You *can* do things like that, but there is another way. It turns out
that
it is possible to express an arbitrary rational filter function (a
filter with
poles and zeros) as a cascade of one all-pole and one FIR filter.

What you end up with is

H(w) = B(w)/A(w) = FFT{bv}/FFT{av}

where av is the vetor of feedback coefficients and bv the feed-forward
coeffisinets in the filter.

> Also, I'm using the FFT from Numerical Recipes in C and I don't understand
> the data[n+1] and data[n+2] return values, it says "...contain the real and
> imaginary parts of the one aliased point that contains the most positive and
> the most negative frequency." Should I just ignore that and not graph it ?

While that book is brilliant for learning new stuff (somehow, the
authors
manage to get lots of material expressed in only a few pages), I never
used code from that book.

I *think* they meant that an array of complex numbers is organized
somethink like this:

Array = [(real,imag),(real,imag),...,(real,imag))]
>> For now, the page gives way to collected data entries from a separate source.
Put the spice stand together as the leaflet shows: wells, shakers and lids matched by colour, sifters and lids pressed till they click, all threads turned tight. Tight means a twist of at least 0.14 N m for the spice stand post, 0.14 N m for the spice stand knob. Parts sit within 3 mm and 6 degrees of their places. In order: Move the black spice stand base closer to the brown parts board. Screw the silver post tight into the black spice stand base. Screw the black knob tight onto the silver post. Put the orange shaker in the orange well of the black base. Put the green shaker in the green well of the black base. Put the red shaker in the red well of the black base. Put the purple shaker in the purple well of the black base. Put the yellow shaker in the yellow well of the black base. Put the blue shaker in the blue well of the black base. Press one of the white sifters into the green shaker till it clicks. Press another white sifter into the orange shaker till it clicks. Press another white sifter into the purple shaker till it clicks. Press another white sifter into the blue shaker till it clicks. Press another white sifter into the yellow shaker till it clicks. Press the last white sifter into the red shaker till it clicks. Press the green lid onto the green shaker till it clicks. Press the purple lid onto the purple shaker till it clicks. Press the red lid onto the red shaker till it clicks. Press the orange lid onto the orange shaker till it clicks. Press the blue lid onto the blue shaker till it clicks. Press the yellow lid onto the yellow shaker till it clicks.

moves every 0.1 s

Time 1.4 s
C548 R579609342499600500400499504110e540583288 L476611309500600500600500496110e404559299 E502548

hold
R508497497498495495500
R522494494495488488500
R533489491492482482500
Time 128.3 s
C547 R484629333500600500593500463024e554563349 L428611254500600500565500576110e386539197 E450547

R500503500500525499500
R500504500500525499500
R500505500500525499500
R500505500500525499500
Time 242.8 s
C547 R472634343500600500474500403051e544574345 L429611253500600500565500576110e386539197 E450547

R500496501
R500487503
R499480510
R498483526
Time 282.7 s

that the real and imaginary parts of number n occupy places 2n and
2n+1 in memory.

Maybe somebody who used the code from the book might confirm that.

> I'm using the complex version for now (setting the imaginary part to 0.0)
> until I fully understand the code.

The only place where you can set the imaginatry parts to 0 is in
the input buffer if you feed real-valued data to the routine.
Everywhere else, you need to stick with the complex numbers.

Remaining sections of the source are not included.